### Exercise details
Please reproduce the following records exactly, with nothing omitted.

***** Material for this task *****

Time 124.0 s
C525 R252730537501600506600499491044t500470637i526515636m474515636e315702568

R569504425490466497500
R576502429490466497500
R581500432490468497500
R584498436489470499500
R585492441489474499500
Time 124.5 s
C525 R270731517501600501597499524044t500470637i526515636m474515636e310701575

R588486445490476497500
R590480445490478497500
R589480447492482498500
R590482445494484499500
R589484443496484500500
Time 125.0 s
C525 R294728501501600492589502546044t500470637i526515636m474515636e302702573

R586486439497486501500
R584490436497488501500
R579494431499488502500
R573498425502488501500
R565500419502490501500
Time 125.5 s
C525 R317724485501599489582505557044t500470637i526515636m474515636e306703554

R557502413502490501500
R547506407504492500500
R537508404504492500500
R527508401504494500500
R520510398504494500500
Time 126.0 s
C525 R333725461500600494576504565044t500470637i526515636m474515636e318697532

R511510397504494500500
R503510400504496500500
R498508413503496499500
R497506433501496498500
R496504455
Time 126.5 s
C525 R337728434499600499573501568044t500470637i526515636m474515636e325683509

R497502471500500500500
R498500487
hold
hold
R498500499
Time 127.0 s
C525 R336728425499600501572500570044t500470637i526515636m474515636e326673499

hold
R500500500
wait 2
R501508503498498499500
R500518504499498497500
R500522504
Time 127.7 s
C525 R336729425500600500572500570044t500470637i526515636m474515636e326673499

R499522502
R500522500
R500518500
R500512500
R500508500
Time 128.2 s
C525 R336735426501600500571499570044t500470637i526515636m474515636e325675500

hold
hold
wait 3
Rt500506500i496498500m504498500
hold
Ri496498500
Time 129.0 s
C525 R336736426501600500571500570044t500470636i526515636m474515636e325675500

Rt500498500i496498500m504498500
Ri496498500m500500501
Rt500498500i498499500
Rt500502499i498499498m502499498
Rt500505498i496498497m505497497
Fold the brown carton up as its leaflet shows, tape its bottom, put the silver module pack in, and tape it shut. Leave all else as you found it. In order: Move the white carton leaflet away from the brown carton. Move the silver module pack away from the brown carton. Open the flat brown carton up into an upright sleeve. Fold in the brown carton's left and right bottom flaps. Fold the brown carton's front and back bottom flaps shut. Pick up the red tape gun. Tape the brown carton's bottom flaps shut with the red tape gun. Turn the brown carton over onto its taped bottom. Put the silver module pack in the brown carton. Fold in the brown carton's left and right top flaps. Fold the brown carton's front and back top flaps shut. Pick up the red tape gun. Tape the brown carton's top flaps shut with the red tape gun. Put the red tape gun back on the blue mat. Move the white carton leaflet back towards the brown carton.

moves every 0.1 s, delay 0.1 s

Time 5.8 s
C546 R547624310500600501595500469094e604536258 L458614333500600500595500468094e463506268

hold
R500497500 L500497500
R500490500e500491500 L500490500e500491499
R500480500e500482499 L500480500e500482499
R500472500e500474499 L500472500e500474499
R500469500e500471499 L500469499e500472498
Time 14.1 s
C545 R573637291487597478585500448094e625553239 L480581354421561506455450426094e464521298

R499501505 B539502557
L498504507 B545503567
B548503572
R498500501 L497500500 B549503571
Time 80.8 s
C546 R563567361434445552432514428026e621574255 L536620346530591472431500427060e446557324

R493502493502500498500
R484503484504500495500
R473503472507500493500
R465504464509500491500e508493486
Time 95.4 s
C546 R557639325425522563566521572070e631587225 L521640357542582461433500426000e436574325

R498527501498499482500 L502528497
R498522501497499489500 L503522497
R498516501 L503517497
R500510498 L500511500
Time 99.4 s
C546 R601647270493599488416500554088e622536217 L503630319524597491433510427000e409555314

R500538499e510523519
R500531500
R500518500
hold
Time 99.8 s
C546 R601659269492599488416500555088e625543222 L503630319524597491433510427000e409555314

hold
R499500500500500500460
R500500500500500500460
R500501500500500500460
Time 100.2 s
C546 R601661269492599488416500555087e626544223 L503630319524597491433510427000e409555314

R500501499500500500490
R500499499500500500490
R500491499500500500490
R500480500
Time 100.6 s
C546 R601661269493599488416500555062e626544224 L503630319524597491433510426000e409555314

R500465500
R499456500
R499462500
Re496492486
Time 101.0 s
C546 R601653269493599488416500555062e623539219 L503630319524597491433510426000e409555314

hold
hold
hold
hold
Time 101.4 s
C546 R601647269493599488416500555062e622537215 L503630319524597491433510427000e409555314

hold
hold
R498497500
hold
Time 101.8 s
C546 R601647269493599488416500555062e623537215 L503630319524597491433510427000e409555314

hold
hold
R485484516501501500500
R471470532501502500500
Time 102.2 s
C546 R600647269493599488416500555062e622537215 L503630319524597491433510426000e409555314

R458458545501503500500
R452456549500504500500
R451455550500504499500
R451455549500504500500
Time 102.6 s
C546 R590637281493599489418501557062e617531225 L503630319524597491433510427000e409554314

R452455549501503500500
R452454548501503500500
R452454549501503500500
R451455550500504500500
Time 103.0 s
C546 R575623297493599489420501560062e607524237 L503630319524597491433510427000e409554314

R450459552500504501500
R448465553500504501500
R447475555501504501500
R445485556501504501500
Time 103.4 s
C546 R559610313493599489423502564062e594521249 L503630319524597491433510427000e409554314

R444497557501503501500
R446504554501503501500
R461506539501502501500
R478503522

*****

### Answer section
Time 124.0 s
C525 R252730537501600506600499491044t500470637i526515636m474515636e315702568

R569504425490466497500
R576502429490466497500
R581500432490468497500
R584498436489470499500
R585492441489474499500
Time 124.5 s
C525 R270731517501600501597499524044t500470637i526515636m474515636e310701575

R588486445490476497500
R590480445490478497500
R589480447492482498500
R590482445494484499500
R589484443496484500500
Time 125.0 s
C525 R294728501501600492589502546044t500470637i526515636m474515636e302702573

R586486439497486501500
R584490436497488501500
R579494431499488502500
R573498425502488501500
R565500419502490501500
Time 125.5 s
C525 R317724485501599489582505557044t500470637i526515636m474515636e306703554

R557502413502490501500
R547506407504492500500
R537508404504492500500
R527508401504494500500
R520510398504494500500
Time 126.0 s
C525 R333725461500600494576504565044t500470637i526515636m474515636e318697532

R511510397504494500500
R503510400504496500500
R498508413503496499500
R497506433501496498500
R496504455
Time 126.5 s
C525 R337728434499600499573501568044t500470637i526515636m474515636e325683509

R497502471500500500500
R498500487
hold
hold
R498500499
Time 127.0 s
C525 R336728425499600501572500570044t500470637i526515636m474515636e326673499

hold
R500500500
wait 2
R501508503498498499500
R500518504499498497500
R500522504
Time 127.7 s
C525 R336729425500600500572500570044t500470637i526515636m474515636e326673499

R499522502
R500522500
R500518500
R500512500
R500508500
Time 128.2 s
C525 R336735426501600500571499570044t500470637i526515636m474515636e325675500

hold
hold
wait 3
Rt500506500i496498500m504498500
hold
Ri496498500
Time 129.0 s
C525 R336736426501600500571500570044t500470636i526515636m474515636e325675500

Rt500498500i496498500m504498500
Ri496498500m500500501
Rt500498500i498499500
Rt500502499i498499498m502499498
Rt500505498i496498497m505497497
Fold the brown carton up as its leaflet shows, tape its bottom, put the silver module pack in, and tape it shut. Leave all else as you found it. In order: Move the white carton leaflet away from the brown carton. Move the silver module pack away from the brown carton. Open the flat brown carton up into an upright sleeve. Fold in the brown carton's left and right bottom flaps. Fold the brown carton's front and back bottom flaps shut. Pick up the red tape gun. Tape the brown carton's bottom flaps shut with the red tape gun. Turn the brown carton over onto its taped bottom. Put the silver module pack in the brown carton. Fold in the brown carton's left and right top flaps. Fold the brown carton's front and back top flaps shut. Pick up the red tape gun. Tape the brown carton's top flaps shut with the red tape gun. Put the red tape gun back on the blue mat. Move the white carton leaflet back towards the brown carton.

moves every 0.1 s, delay 0.1 s

Time 5.8 s
C546 R547624310500600501595500469094e604536258 L458614333500600500595500468094e463506268

hold
R500497500 L500497500
R500490500e500491500 L500490500e500491499
R500480500e500482499 L500480500e500482499
R500472500e500474499 L500472500e500474499
R500469500e500471499 L500469499e500472498
Time 14.1 s
C545 R573637291487597478585500448094e625553239 L480581354421561506455450426094e464521298

R499501505 B539502557
L498504507 B545503567
B548503572
R498500501 L497500500 B549503571
Time 80.8 s
C546 R563567361434445552432514428026e621574255 L536620346530591472431500427060e446557324

R493502493502500498500
R484503484504500495500
R473503472507500493500
R465504464509500491500e508493486
Time 95.4 s
C546 R557639325425522563566521572070e631587225 L521640357542582461433500426000e436574325

R498527501498499482500 L502528497
R498522501497499489500 L503522497
R498516501 L503517497
R500510498 L500511500
Time 99.4 s
C546 R601647270493599488416500554088e622536217 L503630319524597491433510427000e409555314

R500538499e510523519
R500531500
R500518500
hold
Time 99.8 s
C546 R601659269492599488416500555088e625543222 L503630319524597491433510427000e409555314

hold
R499500500500500500460
R500500500500500500460
R500501500500500500460
Time 100.2 s
C546 R601661269492599488416500555087e626544223 L503630319524597491433510427000e409555314

R500501499500500500490
R500499499500500500490
R500491499500500500490
R500480500
Time 100.6 s
C546 R601661269493599488416500555062e626544224 L503630319524597491433510426000e409555314

R500465500
R499456500
R499462500
Re496492486
Time 101.0 s
C546 R601653269493599488416500555062e623539219 L503630319524597491433510426000e409555314

hold
hold
hold
hold
Time 101.4 s
C546 R601647269493599488416500555062e622537215 L503630319524597491433510427000e409555314

hold
hold
R498497500
hold
Time 101.8 s
C546 R601647269493599488416500555062e623537215 L503630319524597491433510427000e409555314

hold
hold
R485484516501501500500
R471470532501502500500
Time 102.2 s
C546 R600647269493599488416500555062e622537215 L503630319524597491433510426000e409555314

R458458545501503500500
R452456549500504500500
R451455550500504499500
R451455549500504500500
Time 102.6 s
C546 R590637281493599489418501557062e617531225 L503630319524597491433510427000e409554314

R452455549501503500500
R452454548501503500500
R452454549501503500500
R451455550500504500500
Time 103.0 s
C546 R575623297493599489420501560062e607524237 L503630319524597491433510427000e409554314

R450459552500504501500
R448465553500504501500
R447475555501504501500
R445485556501504501500
Time 103.4 s
C546 R559610313493599489423502564062e594521249 L503630319524597491433510427000e409554314

R444497557501503501500
R446504554501503501500
R461506539501502501500
R478503522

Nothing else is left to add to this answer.